那廂,陳康正自迷惑,忽然覺得有什麽東西磕着他肩膀。扭頭一瞧,原來是邊上的岑英在用腳不停地碰他。

“他是要下馬。”陳康會意,略一遲疑,伸手抱他下了馬。岑英雙腿俱殘,份量便全部壓于陳康臂上,後者卻并未感到多重。真是清減到什麽程度了。

陳康還在感嘆,耳邊平地炸開一聲怒吼,引得他又回過頭去。

“這不可能!他……他……他怎會不是新柳?!”桓子柯怒目圓睜,指着郁新柳朝許主事大喊。

“桓公子,這是令尊的親筆供詞,上面已經寫得很清楚了。”許主事兩邊環顧了一下,道,“真正的郁新柳郁公子,早在三年之前就已經死了。”

“死了?!”陳康脫口而出,見許主事一眼掃來,趕緊閉嘴。

許主事繼續道:“但他不是被燒死的,而是被人一劍刺死的。不只是郁公子,郁尚書一家七口都被滅了門。可巧的是,滅門當晚郁府就失了火,将罪證燒得一幹二淨!這場大火來得真夠及時,桓公子以為如何?”

“我……”桓子柯一張臉全無血色,雙唇顫動許久,方吐出幾個字來:“我爹他……”

許主事道:“令尊為官不廉,橫征暴斂,貪得無厭。上任十年以來,收受了大量賄賂。他自以為做得天衣無縫,誰料那郁尚書是個心思比針眼還細的主,憑着世交的這層關系,近水樓臺,暗中掌握了桓都統的大量罪證,打算借此牽制桓家,外加訛詐一比。嘿,所謂世交,不過是先祖傳下的人脈,兒孫手中的籌碼罷了!

不過這桓都統也不是盞省油的燈。得知了郁尚書的企圖後,便茶飯不思地想盡對策。到底是個武将,手段潑辣,與其拖着夜長夢多,不如一不做二不休,雇了個殺手,在三年前的一個深夜——就是郁府失火當晚,把郁尚書一家老小都殺了。

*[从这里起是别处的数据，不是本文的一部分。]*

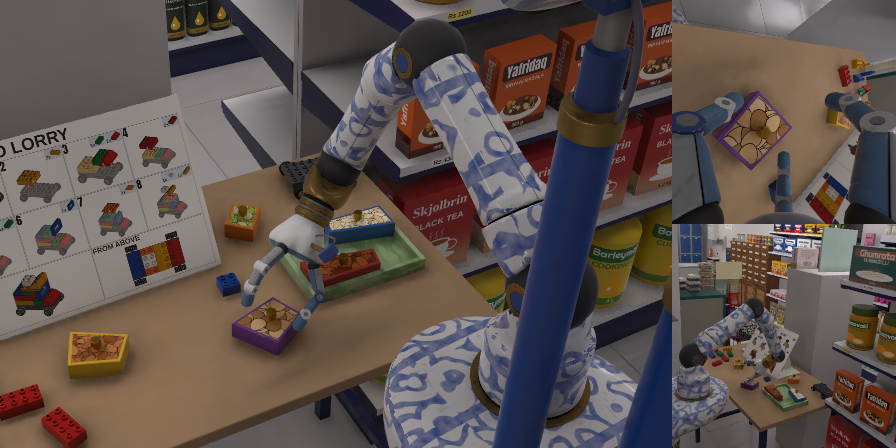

桓公子,你放的火,其實并不足以燒毀整個郁府,乃是有人在背後推波助瀾。而此人,正是那個殺手——我想他多半得到了桓都統的授意。知子莫如父,你那一日的種種表現,令尊定看在眼裏。可那兇手也太倒黴,居然引火燒身,把自己燒了個半死不活——這跟令尊是否相關也未可知。不過,他沒想到郁公子的死對你打擊會那麽大,因此,就聽了張大夫的建議,用另一個人假冒了郁新柳的身份。而這最佳人選,莫過于被火燒傷的那個兇手了。面容聲音盡毀,諒誰都無法覺察,還可避免節外生枝。那人,就是你了,對不對?”

許主事目光如電,盯住擔架上的郁新柳。那郁新柳一個勁地哆嗦,手腳亂掙了半天,硬是從嗓子眼裏擠出幾聲沙啞難聽的呻.吟:“饒……饒命……”

這一聲求饒宛如當頭棒喝,桓子柯再也支撐不住,頹然坐倒。

“桓公子,你也別怨恨令尊,其實郁公子的死,和你脫不了幹系。你一心愛慕郁公子,悖逆天倫,令尊早已視他為眼中釘、肉中刺,彼時只不過正好得了個借口将他順手除去罷了。”許主事看着桓子柯道。

“新柳,新柳……”桓子柯似乎根本沒聽見許主事這番話,只垂了頭反複念叨。

“這個桓子柯,當真是自作自受。”陳康如是想着,忽然鼻尖飄過一絲淡若煙塵的香氣,自己的手不知被誰抓住了輕輕一握,本能低頭看去,卻見一只蔥白如玉的手正覆在自己手背之上。是岑英!登時滿臉臊熱——敢情自己抱了人家半日,卻渾然未覺?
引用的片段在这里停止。